- Original language: English
- Written by: Aphra Behn
- Genre: Restoration Comedy

Premiere
- Date: March 1687
- Place: Dorset Garden Theatre, London

= The Emperor of the Moon =

1687 play

The Emperor of the Moon is a Restoration farce written by Aphra Behn in 1687, based on Italian commedia dell'arte. It was Behn's second most successful play (after The Rover), probably due to the lightness of the plot and its accompanying musical and spectacular entertainment. The music is largely lost today. The play was not fitted out like a big opera, because producers were unwilling to finance a costly opera following the failure of Dryden's Albion and Albanius. The plan was to make audiences come back to the playhouse and attend an affordable mini-spectacle like The Emperor of the Moon.

It was first staged at the Dorset Garden Theatre by the United Company. The original cast included Cave Underhill as Dr Baliardo, Anthony Leigh as Scaramouch, Thomas Jevon as Harlequin, Sarah Cooke as Elvira and Katherine Corey as Mopsophil.

== Plot ==
Dr. Baliardo believes that the moon is inhabited, and that he will be able to spy on its king through his telescope. His obsession leads him to neglect his daughter Elaria and his niece Bellemante.

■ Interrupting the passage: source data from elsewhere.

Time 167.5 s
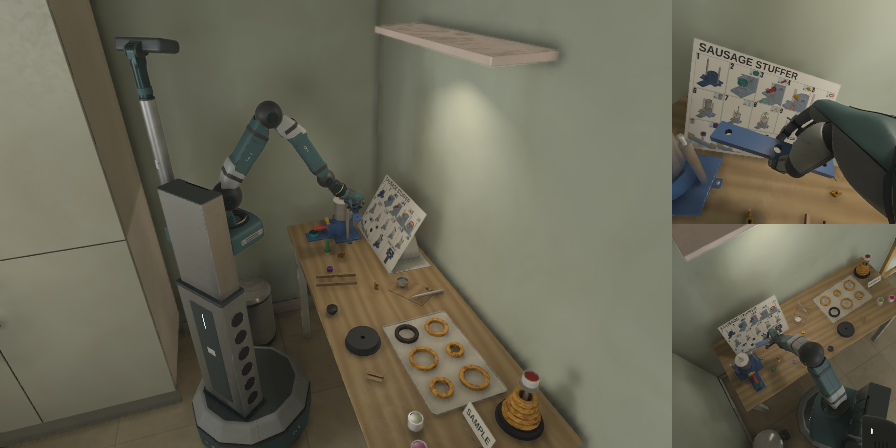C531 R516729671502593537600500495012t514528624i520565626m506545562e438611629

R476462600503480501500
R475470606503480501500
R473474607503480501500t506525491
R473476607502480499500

Don Cinthio and Don Charmante form a plan to marry Elaria and Bellemante, as well as to cure Baliardo's obsession. They masquerade as the Emperor of the Moon and his brother, the Prince of Thunderland. The gullible Baliardo receives these otherworldly suitors, and so the stage is set for the grand finale: a masque-like pageant that the schemers perform in an abandoned building. There, Baliardo is greeted by (allegedly) the Emperor of the Moon's court and the entire zodiac.

== Reception ==
The Emperor of the Moon has often been seen as one of Behn's more lightweight offerings. However, Al Coppola suggests that Behn in fact lampoons the enthusiastic but credulous Baliardo 'only to direct the audience's own untrustworthy gaze toward the threat posed by enthusiasm to domestic and civil harmony; toward the debased condition of the theatre; and, above all, toward the irrational credulity stoked by Whig politics during the Exclusion Crisis, which the Court faction had inadvisably embraced during James's reign'.